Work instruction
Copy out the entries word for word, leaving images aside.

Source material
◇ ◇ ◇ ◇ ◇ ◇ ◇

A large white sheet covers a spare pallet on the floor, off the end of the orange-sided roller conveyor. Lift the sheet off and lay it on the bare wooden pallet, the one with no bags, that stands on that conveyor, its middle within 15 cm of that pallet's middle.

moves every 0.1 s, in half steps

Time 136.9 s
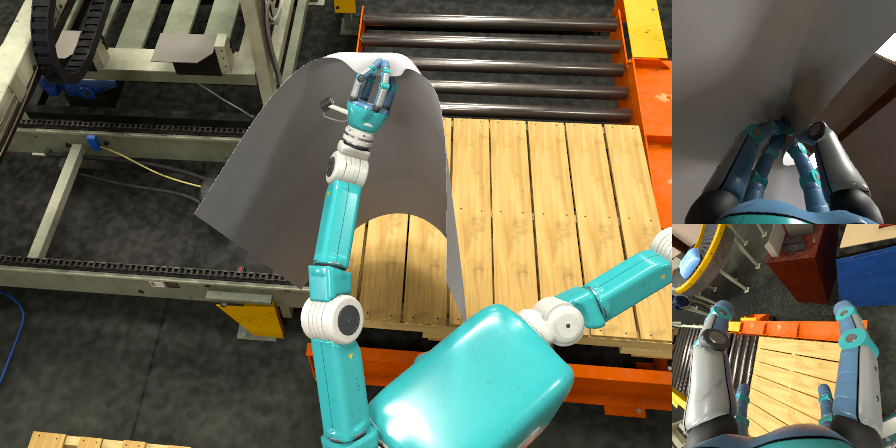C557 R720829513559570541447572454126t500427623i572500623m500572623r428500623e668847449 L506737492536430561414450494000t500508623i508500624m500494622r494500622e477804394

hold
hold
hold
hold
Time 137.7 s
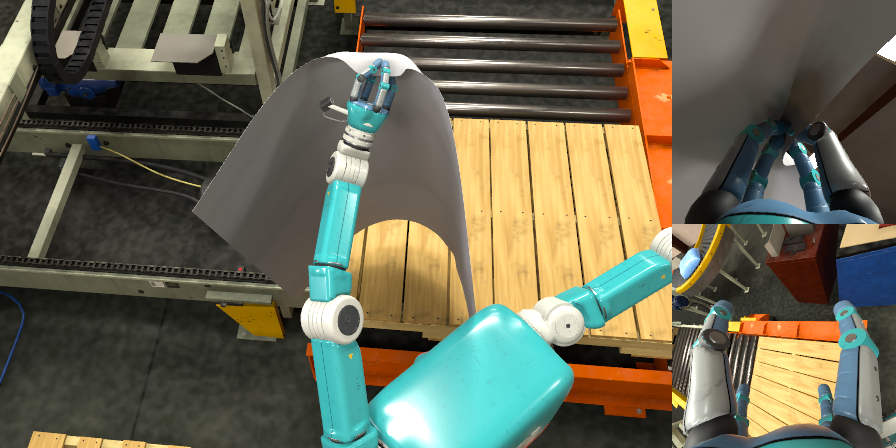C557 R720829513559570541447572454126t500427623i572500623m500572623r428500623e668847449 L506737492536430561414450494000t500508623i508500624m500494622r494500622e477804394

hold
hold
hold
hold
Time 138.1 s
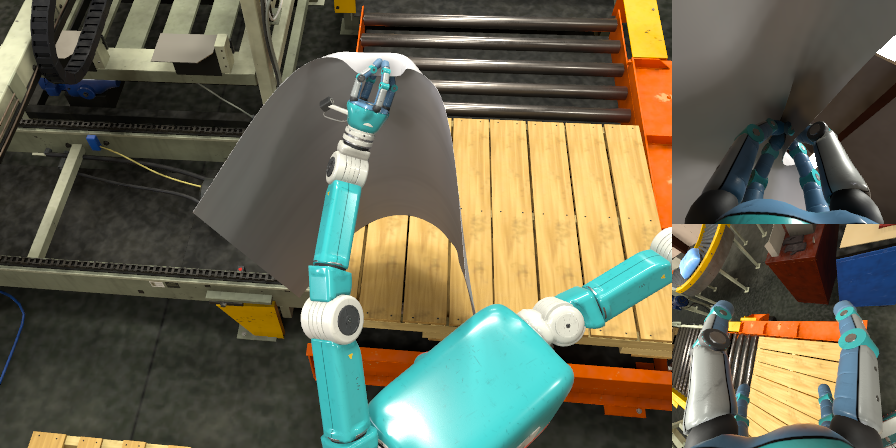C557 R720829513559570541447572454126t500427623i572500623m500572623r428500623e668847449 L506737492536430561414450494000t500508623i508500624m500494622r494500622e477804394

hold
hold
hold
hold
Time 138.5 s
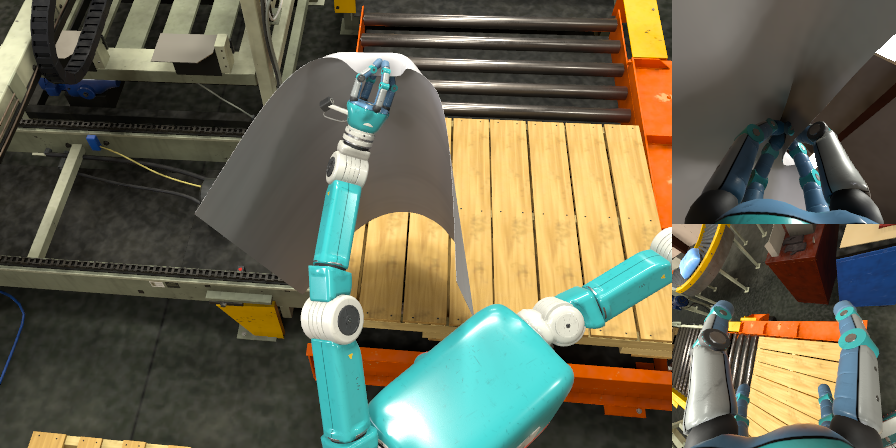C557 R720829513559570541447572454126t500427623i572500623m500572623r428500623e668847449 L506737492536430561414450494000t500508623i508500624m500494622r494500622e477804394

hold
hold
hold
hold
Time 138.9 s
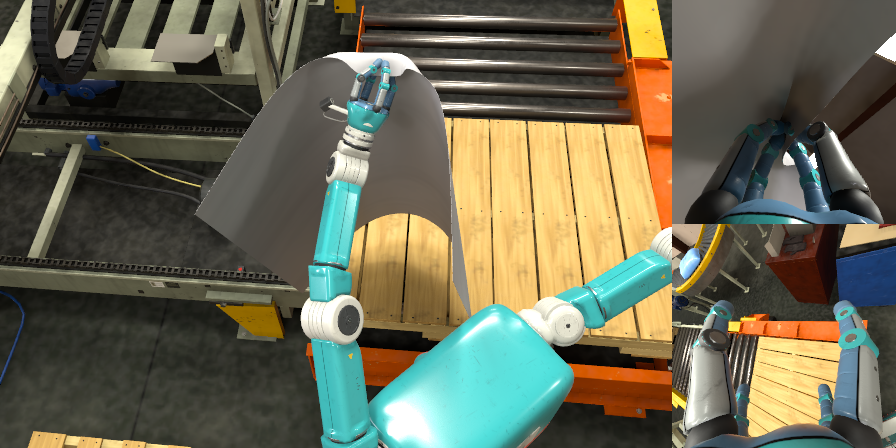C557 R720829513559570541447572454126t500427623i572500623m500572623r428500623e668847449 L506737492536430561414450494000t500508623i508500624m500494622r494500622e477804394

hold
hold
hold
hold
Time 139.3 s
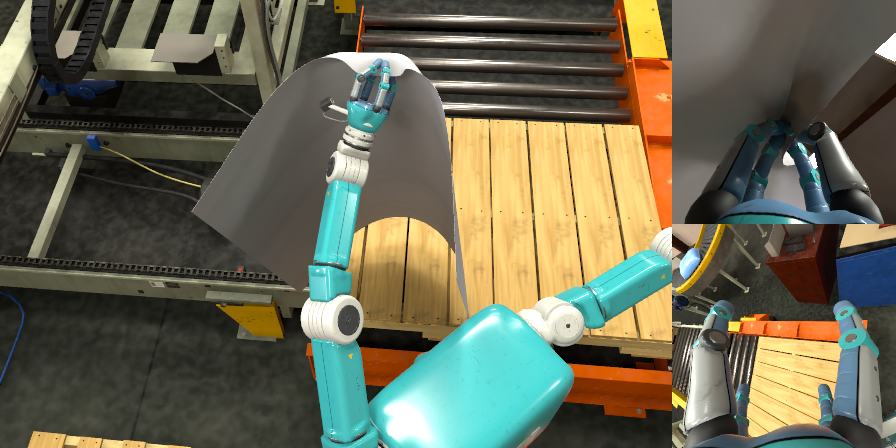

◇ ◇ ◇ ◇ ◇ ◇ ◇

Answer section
A large white sheet covers a spare pallet on the floor, off the end of the orange-sided roller conveyor. Lift the sheet off and lay it on the bare wooden pallet, the one with no bags, that stands on that conveyor, its middle within 15 cm of that pallet's middle.

moves every 0.1 s, in half steps

Time 136.9 s
C557 R720829513559570541447572454126t500427623i572500623m500572623r428500623e668847449 L506737492536430561414450494000t500508623i508500624m500494622r494500622e477804394

hold
hold
hold
hold
Time 137.7 s
C557 R720829513559570541447572454126t500427623i572500623m500572623r428500623e668847449 L506737492536430561414450494000t500508623i508500624m500494622r494500622e477804394

hold
hold
hold
hold
Time 138.1 s
C557 R720829513559570541447572454126t500427623i572500623m500572623r428500623e668847449 L506737492536430561414450494000t500508623i508500624m500494622r494500622e477804394

hold
hold
hold
hold
Time 138.5 s
C557 R720829513559570541447572454126t500427623i572500623m500572623r428500623e668847449 L506737492536430561414450494000t500508623i508500624m500494622r494500622e477804394

hold
hold
hold
hold
Time 138.9 s
C557 R720829513559570541447572454126t500427623i572500623m500572623r428500623e668847449 L506737492536430561414450494000t500508623i508500624m500494622r494500622e477804394

hold
hold
hold
hold
Time 139.3 s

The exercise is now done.